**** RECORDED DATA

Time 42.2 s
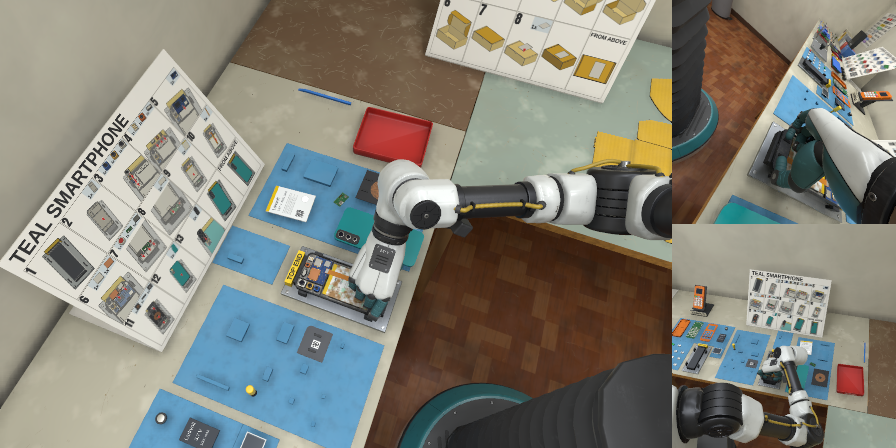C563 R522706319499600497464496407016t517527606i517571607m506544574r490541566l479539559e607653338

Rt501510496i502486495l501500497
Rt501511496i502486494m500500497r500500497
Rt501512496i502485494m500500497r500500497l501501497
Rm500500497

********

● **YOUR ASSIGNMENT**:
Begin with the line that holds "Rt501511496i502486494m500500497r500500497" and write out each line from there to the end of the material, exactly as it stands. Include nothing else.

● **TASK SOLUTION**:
Rt501511496i502486494m500500497r500500497
Rt501512496i502485494m500500497r500500497l501501497
Rm500500497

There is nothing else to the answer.